The Saga of a Highway
The Hatikumrul-Banpara (Sirajganj-Natore) highway, the first multisided highway in the North Bengal, has been in a dilapidated condition for months but unfortunately the predicament of the commoners has not attracted the attention of the authorities. It appears reasonable to assume that the Local Government Engineering Department is altogether oblivious of the real state of this highway in which hundreds of thousands of vehicles ply through and pay their tolls and taxes daily. It's a painful experience for the common passengers and could be life threatening for expecting mothers. The higher authorities ought to sympathise with the troubled passengers and take an immediate decision to repair and reconstruct this unattended road to relieve the passengers.
Md. Rezaul Karim
Senior Lecturer, English Department
Leading University, Sylhet

Reinstallation of Baul Sculpture
The general people of this country feel betrayed by the caretaker government as they have taken no steps against the communal and anti-liberation forces but bowed to their demand to remove five baul sculptures from the ZIA roundabout. The government has removed these sculptures without consulting the sculptor and without any valid reason. The cultural activists as well as the people from all walks of life have shown their immediate reaction about the government's decision. But I don't see any respect from the concerned authority about this.
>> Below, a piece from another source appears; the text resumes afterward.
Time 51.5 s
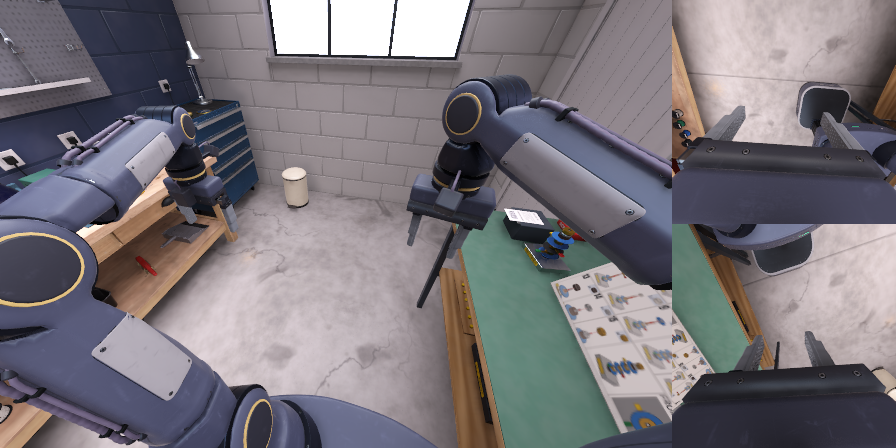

This group is always against any kind of cultural activities. There are a number of cultural events, which no longer exist because of the opposition from the communal forces. And they are doing so against public will. As these incidents are not highlighted in the media we are not aware of them. Such actions are leading to the loss of our rich cultural heritage.
Surya Kanta

Good Governance and Development
In recent times governance has become a key issue in the development debate. Without good and systematic governance no country can achieve its objectives. Here 'good' refers to the way people are ruled, affairs of the state are administered or regulated as well as how a nation's system of politics functions in relation to administration and law. However, the term 'development' is a process of change towards betterment. It is a multidimensional process. It includes administrative, economic, political and social development. But, in our country these four aspects are quite vulnerable. To ensure good governance in the country these four aspects should be developed. A satisfactory change in these four phases can strengthen the scale of good governance of Bangladesh. Besides these peoples' participation, accountability, transparency and public sector management can ensure good governance.